Whether recruitment is an in-house function or through employment agencies, finding the right employee can be tedious especially for positions that require highly credible employees. In addition, HR officers will post details of the vacant position including the job descriptions and job specifications needed for the job. However, some applicants will try their luck even if they don’t meet the minimum qualification standards. Because of this, even unqualified applicants will add up to the files of applicants to be scrutinized by the hiring personnel. If you are the one hiring employees, going through their curriculum vitae could take some time and interviewing each of them can be tiresome. Yet, if you hire them blindly, you will commit a grave mistake which is hiring an inefficient and ineffective employee. This infographic will help you to reach the best decision by avoiding common mistakes in hiring.
1. Looking for the perfect employee could prove your hopelessness because you won’t be able to find one. This is a common mentality among HR practitioners. You can’t blame them because organizations want to hire the most suitable applicant for a certain position. However, the problem with this is that you will be investing resources in the hiring process alone. The longer you hire the employee, the more time you are consuming for one job and the person waiting for your responses might get tired and by the time you inform that he or she is hired, the latter has already found a job. It will become an opportunity loss on your part.
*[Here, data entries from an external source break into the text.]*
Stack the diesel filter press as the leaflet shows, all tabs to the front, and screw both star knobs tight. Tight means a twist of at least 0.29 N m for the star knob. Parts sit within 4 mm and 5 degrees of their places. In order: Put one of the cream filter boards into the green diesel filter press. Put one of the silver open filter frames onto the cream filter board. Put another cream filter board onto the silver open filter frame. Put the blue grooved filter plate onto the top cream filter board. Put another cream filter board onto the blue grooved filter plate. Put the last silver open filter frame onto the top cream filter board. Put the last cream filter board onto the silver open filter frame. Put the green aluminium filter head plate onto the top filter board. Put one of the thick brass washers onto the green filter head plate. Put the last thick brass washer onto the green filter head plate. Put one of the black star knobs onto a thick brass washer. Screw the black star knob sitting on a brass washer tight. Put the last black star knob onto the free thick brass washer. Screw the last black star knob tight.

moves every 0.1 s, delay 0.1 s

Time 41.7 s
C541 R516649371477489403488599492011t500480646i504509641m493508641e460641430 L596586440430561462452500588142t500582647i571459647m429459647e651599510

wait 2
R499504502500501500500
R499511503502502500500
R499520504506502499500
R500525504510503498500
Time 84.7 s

2. On the other hand, you must not also be too excited to hire or get impulsive by jumping to conclusions on which you are going to hire. The problem is that because of the bias you formulated in your mind, you may not consider the qualifications of other applicants. Halo errors are often committed because the HR makes a judgment on the applicant using one or two criteria only. To solve this problem, the organization must establish a set of qualification and criteria that are quantifiable and require objectivity rather than subjectivity.
3. When human resource officers interview applicants, their tendency is to become sympathetic about their stories. You must refrain from being too sympathetic because you might dive into your emotional side rather than being rational. Though decisions about who to hire require both intuitive and conceptual skills, you must give more weight to objective reasoning. How can you do this? If the system for hiring applicants is in place, you need to follow the process stringently by evaluating applicants without subjective biases.
4. Hiring is just a part of the recruitment process but it is the entry point of all the employees in the company. Failing to establish effective parameters in the screening of application can damage the future of the company. How? Remember that employees are the ones that make up the organization. An employee is supposed to be an asset but if you committed the mistakes mentioned above you might end up having liabilities.